Manor police chief retired as interviews on formal complaint by village officer were finishing
Pelham Manor Police Chief Jeffrey Carpenter abruptly retired over Memorial Day weekend just as an investigator was concluding interviews about a formal complaint made by an officer in the village department, according to a emailed press release Monday from the Village of Pelham Manor.
The officer, the nature of the complaint and the names of police officers interviewed were all confidential, the statement said.
On March 16, said Monday’s statement, Trustee Breda Bennett received “a communication from a PMPD officer containing a formal complaint,” and the village board contacted outside employment counsel. The board also hired a “seasoned, independent investigator” to review what it called an “internal personnel matter.”
March 16 was election day in Pelham Manor.
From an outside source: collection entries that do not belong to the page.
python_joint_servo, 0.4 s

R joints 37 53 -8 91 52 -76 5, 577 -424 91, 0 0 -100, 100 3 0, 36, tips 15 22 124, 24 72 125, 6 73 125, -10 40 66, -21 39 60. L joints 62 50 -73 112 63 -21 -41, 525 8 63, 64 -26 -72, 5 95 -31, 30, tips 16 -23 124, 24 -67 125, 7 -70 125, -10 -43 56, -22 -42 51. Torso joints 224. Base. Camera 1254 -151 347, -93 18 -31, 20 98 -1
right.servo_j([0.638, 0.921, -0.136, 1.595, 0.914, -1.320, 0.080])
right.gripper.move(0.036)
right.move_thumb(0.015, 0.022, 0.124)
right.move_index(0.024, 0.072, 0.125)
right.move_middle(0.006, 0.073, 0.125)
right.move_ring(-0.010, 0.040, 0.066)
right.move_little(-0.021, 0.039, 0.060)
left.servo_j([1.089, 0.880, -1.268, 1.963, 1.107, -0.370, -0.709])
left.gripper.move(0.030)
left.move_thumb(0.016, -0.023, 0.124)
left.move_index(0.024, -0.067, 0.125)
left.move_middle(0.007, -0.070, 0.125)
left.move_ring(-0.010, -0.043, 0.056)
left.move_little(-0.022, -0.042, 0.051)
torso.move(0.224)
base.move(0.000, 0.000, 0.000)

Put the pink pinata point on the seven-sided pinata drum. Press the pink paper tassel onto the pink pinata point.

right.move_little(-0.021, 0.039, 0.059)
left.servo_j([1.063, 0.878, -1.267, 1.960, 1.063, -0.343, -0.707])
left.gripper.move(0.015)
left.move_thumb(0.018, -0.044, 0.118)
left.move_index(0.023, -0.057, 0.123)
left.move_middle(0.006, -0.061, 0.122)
Mayor Jennifer Monachino Lapey and trustees Angela Michele DeLillo and Joseph Senerchia—all Republican incumbents—ran on a platform of providing high levels of service from village departments. The village’s police reform process was criticized by the Democratic opposition during the campaign. Carpenter played an important role in developing the village’s reform report. The incumbents swept the election.
A month earlier on Feb. 11, Bennett, who serves as police commissioner, received an “anonymous communication alleging low morale in the department,” the Pelham Manor statement said. At the time, Village Manager John Pierpont began an internal investigation, “despite the difficulty in verifying anonymous statements,” the village said.
The Westchester Rockland Journal News previously reported the anonymous email.
“The village entered into an agreement with Chief Carpenter, which under federal law, was not enforceable until seven days after execution,” said the statement, without providing further details on the agreement.
Carpenter was promoted after then Pelham Manor Police Chief Alfred Mosiello was forced out of office in February 2015 over racist emails he shared with fellow officers, according to an article in the Journal News. The paper later reported Mosiello got back back $25,000 in salary and vacation days from a January 2015 suspension imposed by the village board due to the emails.